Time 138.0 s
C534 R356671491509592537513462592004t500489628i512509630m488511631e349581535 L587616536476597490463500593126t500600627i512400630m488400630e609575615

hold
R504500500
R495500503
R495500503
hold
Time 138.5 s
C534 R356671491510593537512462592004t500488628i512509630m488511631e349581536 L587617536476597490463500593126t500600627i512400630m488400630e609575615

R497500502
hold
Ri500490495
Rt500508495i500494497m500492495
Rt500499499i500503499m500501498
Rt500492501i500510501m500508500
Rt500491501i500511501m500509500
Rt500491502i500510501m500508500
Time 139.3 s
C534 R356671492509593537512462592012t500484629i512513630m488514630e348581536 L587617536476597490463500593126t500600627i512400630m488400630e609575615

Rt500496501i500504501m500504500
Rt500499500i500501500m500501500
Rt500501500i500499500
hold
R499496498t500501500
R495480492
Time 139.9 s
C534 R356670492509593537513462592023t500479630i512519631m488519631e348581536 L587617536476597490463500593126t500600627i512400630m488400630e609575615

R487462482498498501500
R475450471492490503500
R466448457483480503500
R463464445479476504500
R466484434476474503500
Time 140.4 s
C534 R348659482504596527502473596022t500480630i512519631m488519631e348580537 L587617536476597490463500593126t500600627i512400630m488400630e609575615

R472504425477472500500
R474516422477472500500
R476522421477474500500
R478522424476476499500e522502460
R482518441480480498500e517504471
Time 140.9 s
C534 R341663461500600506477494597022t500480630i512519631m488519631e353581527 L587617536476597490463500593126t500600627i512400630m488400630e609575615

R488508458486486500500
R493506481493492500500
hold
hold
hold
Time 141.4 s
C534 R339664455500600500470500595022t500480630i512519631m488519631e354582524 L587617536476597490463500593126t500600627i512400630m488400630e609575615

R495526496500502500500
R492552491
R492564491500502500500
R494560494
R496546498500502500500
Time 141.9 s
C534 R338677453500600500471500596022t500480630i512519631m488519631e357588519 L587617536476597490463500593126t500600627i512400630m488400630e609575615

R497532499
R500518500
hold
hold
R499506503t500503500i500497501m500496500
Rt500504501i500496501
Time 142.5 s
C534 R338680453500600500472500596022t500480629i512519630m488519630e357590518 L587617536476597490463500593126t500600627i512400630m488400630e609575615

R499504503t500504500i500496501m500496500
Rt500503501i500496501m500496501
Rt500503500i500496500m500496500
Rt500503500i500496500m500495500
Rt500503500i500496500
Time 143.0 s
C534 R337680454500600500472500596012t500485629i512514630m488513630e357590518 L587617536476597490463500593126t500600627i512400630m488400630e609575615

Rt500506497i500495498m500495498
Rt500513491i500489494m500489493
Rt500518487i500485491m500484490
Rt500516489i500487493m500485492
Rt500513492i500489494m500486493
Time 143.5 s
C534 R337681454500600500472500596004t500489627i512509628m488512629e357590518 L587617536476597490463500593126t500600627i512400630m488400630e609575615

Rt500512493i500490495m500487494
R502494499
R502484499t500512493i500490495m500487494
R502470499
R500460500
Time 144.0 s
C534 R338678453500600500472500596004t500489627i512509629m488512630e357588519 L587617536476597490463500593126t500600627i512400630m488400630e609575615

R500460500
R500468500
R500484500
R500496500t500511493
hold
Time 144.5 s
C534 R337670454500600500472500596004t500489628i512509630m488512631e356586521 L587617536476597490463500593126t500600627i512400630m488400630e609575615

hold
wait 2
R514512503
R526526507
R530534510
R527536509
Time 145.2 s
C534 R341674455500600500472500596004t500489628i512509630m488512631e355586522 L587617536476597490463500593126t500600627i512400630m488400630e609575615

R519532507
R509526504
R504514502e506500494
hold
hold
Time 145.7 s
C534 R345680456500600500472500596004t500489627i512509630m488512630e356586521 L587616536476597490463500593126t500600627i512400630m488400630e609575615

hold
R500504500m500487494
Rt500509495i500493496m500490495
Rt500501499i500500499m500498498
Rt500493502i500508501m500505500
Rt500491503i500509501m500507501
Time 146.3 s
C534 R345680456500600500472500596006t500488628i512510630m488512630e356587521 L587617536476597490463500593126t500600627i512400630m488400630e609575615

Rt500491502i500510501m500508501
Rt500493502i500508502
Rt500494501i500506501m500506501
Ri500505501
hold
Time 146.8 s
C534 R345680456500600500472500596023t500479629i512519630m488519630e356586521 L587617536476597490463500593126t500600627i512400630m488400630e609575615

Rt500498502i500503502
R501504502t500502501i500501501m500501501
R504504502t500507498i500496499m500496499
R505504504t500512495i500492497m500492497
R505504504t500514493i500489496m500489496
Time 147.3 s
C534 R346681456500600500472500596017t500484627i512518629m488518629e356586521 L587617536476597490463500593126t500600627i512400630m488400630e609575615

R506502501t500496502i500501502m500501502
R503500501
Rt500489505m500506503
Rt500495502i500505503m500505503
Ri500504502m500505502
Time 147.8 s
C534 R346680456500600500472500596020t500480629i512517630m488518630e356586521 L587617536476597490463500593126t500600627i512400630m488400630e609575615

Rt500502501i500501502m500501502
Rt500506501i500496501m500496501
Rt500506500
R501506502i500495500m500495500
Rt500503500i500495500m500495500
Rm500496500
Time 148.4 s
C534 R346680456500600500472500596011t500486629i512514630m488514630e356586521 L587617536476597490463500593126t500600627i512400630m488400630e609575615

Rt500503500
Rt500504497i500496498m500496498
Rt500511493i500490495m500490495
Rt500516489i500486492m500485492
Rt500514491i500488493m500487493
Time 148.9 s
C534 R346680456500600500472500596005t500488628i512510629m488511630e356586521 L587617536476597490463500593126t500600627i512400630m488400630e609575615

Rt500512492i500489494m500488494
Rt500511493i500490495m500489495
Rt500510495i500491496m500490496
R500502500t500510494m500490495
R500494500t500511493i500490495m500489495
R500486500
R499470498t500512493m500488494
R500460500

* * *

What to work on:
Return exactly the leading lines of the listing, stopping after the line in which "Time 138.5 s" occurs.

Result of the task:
Time 138.0 s
C534 R356671491509592537513462592004t500489628i512509630m488511631e349581535 L587616536476597490463500593126t500600627i512400630m488400630e609575615

hold
R504500500
R495500503
R495500503
hold
Time 138.5 s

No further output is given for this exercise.